En dépit des chiffres très élevés de l'inflation en mai, la Fed ne devrait pas modifier sa trajectoire vers un tapering et une hausse des taux, car nombre de ses composantes semblent encore transitoires. De plus, l'inflation sous-jacente a progressé, mais moins qu'en avril, et la «reprise inclusive» de la Fed n'est pas encore arrivée à un taux de participation au marché du travail encore faible. La Réserve fédérale pourrait commencer à réfléchir à la réduction du QE lors de sa réunion de la semaine prochaine, même si celle-ci ne devrait débuter qu'en 2022 et les hausses de taux en 2023. 

Biden obtiendra sans doute certaines dépenses d'infrastructure,
au prix de quelques mois supplémentaires de négociations.

Les marchés vont probablement bien absorber cette annonce, si bien qu’un «tantrum» n’est pas à prévoir. En Europe, la BCE a prolongé le rythme actuel de hausse des achats d'actifs pour un quart de plus, comme largement anticipé, afin de limiter le rendement des Bunds.

Les négociations entre la Maison Blanche et les sénateurs républicains au sujet d'un projet de loi d'infrastructure bipartisan se sont écroulées, car les désaccords sur l'ampleur et la couverture du paquet demeuraient inconciliables.
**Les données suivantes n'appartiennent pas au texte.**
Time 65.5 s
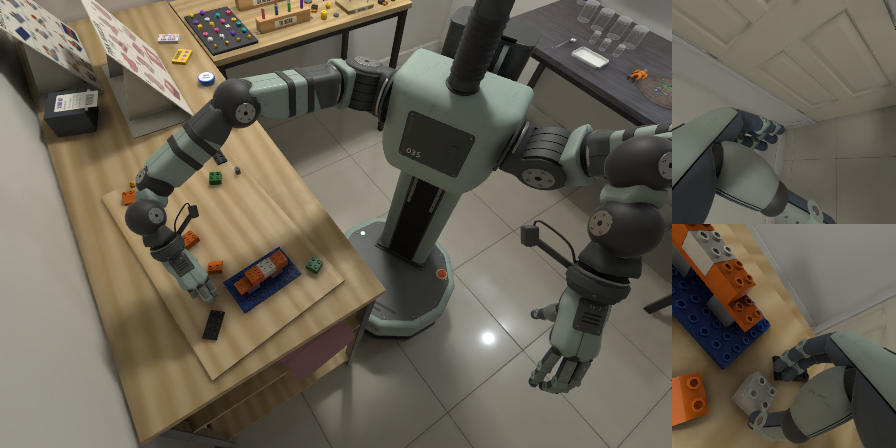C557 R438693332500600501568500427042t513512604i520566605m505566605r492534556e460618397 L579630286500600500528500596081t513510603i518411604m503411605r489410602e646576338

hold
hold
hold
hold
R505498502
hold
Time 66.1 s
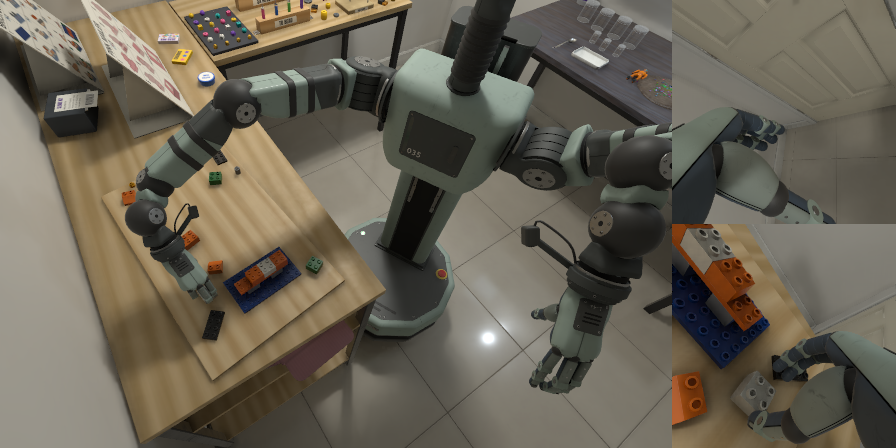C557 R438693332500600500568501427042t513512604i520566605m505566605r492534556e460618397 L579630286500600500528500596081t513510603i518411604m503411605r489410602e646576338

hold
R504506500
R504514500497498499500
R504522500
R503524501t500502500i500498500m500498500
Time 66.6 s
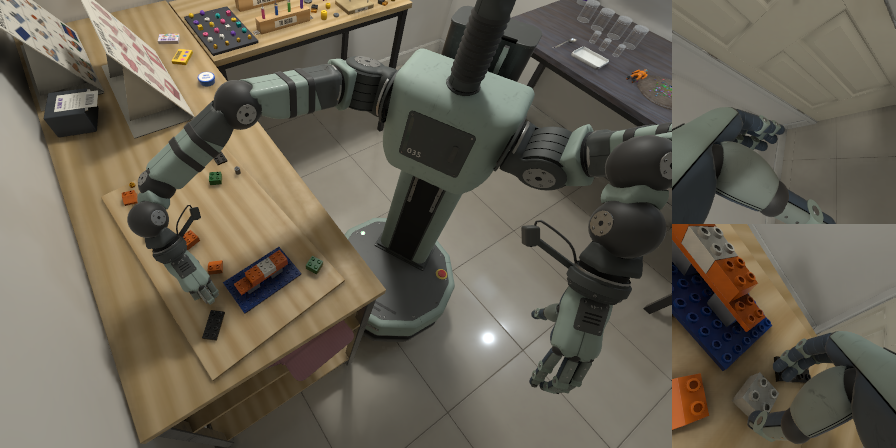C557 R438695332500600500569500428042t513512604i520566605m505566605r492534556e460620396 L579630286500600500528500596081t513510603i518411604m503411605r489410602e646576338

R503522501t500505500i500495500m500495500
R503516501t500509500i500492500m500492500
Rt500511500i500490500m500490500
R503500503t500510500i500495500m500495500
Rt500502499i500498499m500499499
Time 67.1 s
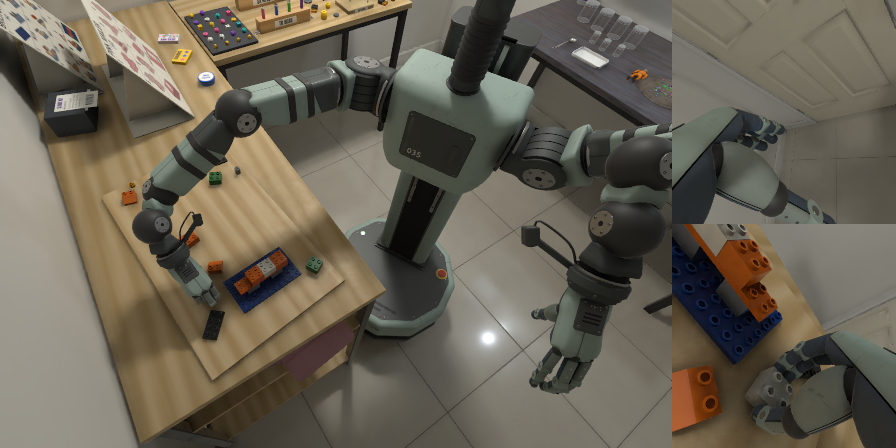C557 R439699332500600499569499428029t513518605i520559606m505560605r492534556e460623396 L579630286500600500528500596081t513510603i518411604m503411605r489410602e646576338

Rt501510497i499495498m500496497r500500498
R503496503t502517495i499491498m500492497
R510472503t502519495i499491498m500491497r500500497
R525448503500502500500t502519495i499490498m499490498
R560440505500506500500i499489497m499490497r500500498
Biden s'adresse désormais à un groupe distinct de Républicains, mais le leader de la majorité au Sénat Schumer cherche déjà des moyens de faire adopter le paquet d'infrastructures selon des lignes partisanes uniquement. Quelle que soit la forme qu'il prendra, Biden obtiendra sans doute certaines dépenses d'infrastructure, au prix de quelques mois supplémentaires de négociations.

Par ailleurs, l'administration Biden a dévoilé comme prévu une nouvelle liste de sociétés chinoises liées à l'industrie de la défense et de la surveillance, dans lesquelles les investissements américains sont interdits. Toutefois, si le nombre de sociétés est aussi élevé, le périmètre est plus modeste par rapport à la liste de l'administration Trump, puisqu'elle ne prend pas en compte les filiales des sociétés ciblées.
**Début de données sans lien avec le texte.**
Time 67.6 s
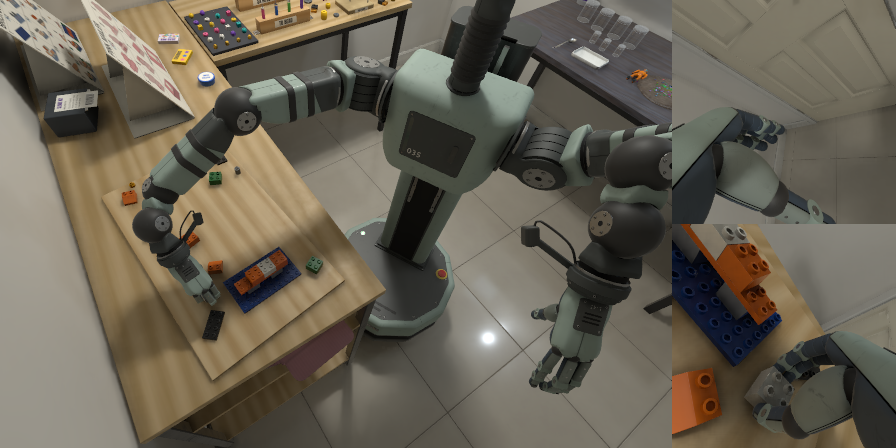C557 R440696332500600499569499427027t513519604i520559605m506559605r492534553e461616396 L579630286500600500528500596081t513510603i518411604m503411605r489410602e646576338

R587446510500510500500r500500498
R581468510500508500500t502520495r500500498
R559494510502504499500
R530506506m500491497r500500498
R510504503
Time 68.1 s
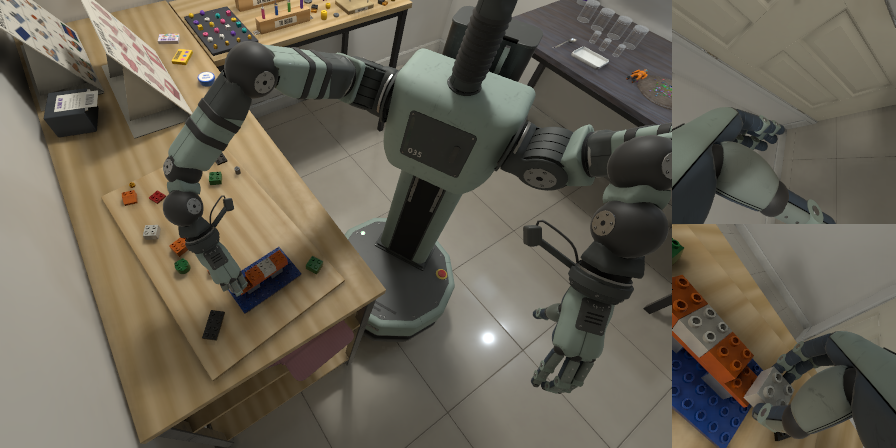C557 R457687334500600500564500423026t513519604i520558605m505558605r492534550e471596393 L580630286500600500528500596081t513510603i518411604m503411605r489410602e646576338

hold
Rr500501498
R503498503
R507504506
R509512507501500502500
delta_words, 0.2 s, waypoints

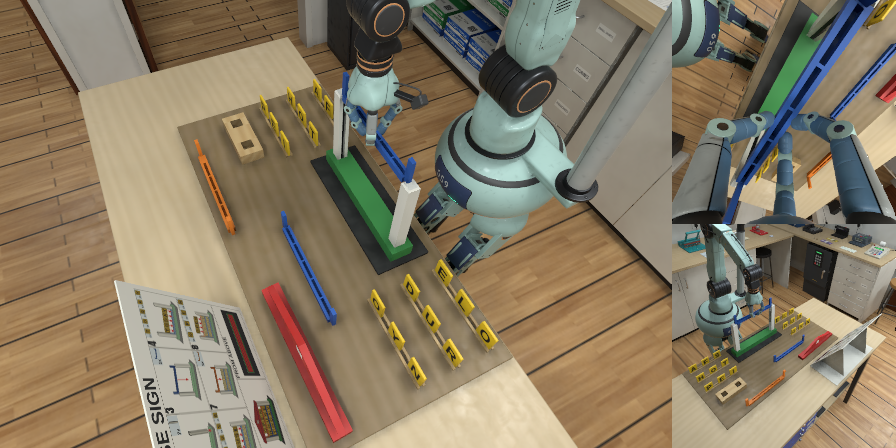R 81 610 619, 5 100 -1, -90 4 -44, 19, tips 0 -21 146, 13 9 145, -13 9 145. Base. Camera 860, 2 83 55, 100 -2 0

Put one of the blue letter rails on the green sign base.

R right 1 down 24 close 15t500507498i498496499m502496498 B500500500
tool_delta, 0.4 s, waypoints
Sur le plan fiscal, les pays du G7 ont convenu de soutenir une nouvelle taxe mondiale minimale d'au moins 15% que les entreprises devraient payer, quel que soit le lieu de leur siège social. Un accord avec les pays du G20 au sens large est également possible et il pourrait être signé d'ici la fin de l'année. Toutefois, cet accord n'est pas contraignant, ce qui suggère que certains pays à fiscalité plus faible pourraient ne pas signer, et avec un taux d'imposition des sociétés américain déjà supérieur à 15%, l'impact pourrait être plus faible que prévu. Pourtant, la coopération entre les Etats-Unis et l'Europe à ce sujet suggère moins de risques autour de la taxe numérique et des combats tarifaires dans les mois à venir.

La réouverture en cours devrait continuer à soutenir les prix du pétrole,
même si l'offre abondante devrait les plafonner à moyen terme.

Sur le front des matières premières, l'Opep+ a accepté d'augmenter sa production de 2 mn/jour d'ici fin juillet, mais la nouvelle était attendue et n'a pas eu d'impact sur la récente dynamique du pétrole. Le WTI et le Brent se négocient actuellement à plus de 69 dollars et 71 dollars le baril, soit leur plus haut niveau depuis deux ans. La réouverture en cours devrait continuer à soutenir les prix, même si l'offre abondante devrait les plafonner à moyen terme, surtout si les Etats-Unis et l'Iran conviennent d'un nouvel accord nucléaire.

Enfin, le dollar américain a récemment rebondi depuis son plus bas niveau depuis avril. Compte tenu de la stabilité des rendements et de l'amélioration des données en dehors des Etats-Unis, le dollar pourrait rester sous pression, même si une croissance plus forte et un portage plus élevé devraient limiter la baisse. De son côté, l'or semble avoir trouvé un soutien de l'ordre de 1’900 dollars l'once (en hausse de 11% depuis les points bas de mars), bénéficiant de la volatilité du secteur crypto. Une amélioration de la demande d'or est à anticiper avec la réouverture des économies émergentes, qui devrait se traduire par une amélioration de la demande physique, en particulier en Inde.